The institutional knowledge problem is the real problem the pipeline solved, and it is worth being specific about what that means. Institutional knowledge in analytical workflows is not exotic expertise — it is the accumulation of decisions made about ambiguous cases that were never written down because writing them down was slower than just handling them. The analyst who ran the Monday review knew that a particular restaurant group with locations in three cities should be treated as a single merchant for retention purposes. She knew which quarter's data to exclude when calculating seasonal baselines for spa merchants because a platform outage had distorted that quarter's numbers. She knew that a specific acquisition channel had higher sixty-day churn and lower twelve-month churn than the numbers suggested because the merchants it brought in took longer to ramp. None of that was documented. It was in her head and she applied it by feel.

Encoding it into the agent's specification required a methodology: we ran the agent against six months of historical data and had the analyst review the output, flagging every case where the agent's treatment of a merchant differed from how she would have handled it. Each flag became a documented edge case. The agent's instructions grew by about forty percent through that process. The result was not an agent that perfectly replicated the analyst's judgment — it was an agent that made the analyst's implicit knowledge explicit, and in doing so made it auditable, transferable, and improvable by anyone who came after.

Running the analysis twice a week instead of once changed the decisions that got made and when they got made. The original Monday review was retrospective by design: it looked at the prior week's data and produced a report on what had happened. The additional Thursday run introduced something close to real-time: directors reviewing merchant health on Thursday morning could see the impact of interventions made earlier in the week. Merchants who had been flagged Monday and contacted by account management on Tuesday showed up in Thursday's analysis with updated trajectory data. The feedback loop between intervention and signal went from one week to three days. That is not a marginal improvement. Two decisions were made differently in the first month of Thursday runs — both involved merchants who had been flagged Monday, contacted Tuesday, and showed improved trajectory by Thursday. Under the old cadence, those merchants would have had to wait a full week to show up as recovering rather than at-risk. Under the new cadence, account management had confirmation of the intervention's impact before the week was out.

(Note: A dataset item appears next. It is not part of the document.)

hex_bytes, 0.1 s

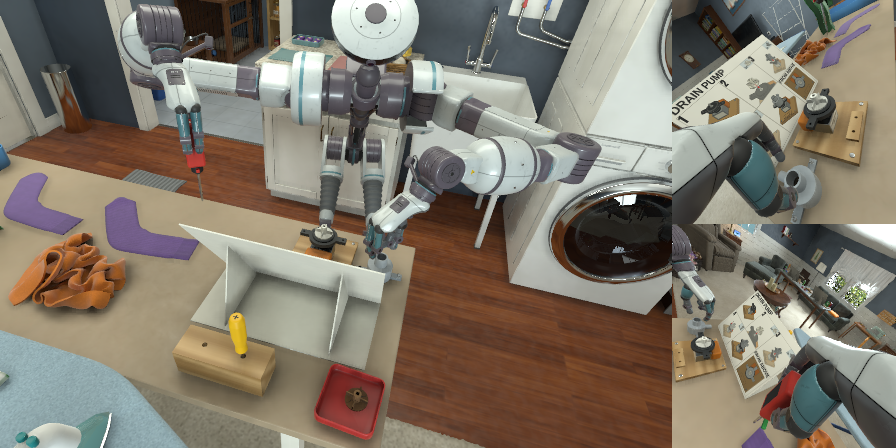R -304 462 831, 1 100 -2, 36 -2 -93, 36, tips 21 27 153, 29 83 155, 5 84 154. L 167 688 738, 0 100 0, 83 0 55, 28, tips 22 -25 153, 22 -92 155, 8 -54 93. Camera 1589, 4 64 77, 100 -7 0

The analyst who ran this process every Monday now runs it twice a week and spends the hours the analysis used to consume on the questions the analysis surfaces. That part is true but undersells what actually changed. What changed is that her job shifted from executing a repeatable analytical process to owning the specification that governs how the process executes. She reviews the agent's outputs, maintains the edge case documentation, flags when the analysis produces something that doesn't look right, and drives the quarterly reviews where we assess whether the taxonomy and the retention definition still match how the business actually works. The analytical judgment did not get automated. It got moved upstream — from the execution of the analysis to the specification that makes the execution possible. That is a different job. Some analysts prefer it. Some don't. It is worth being honest about both.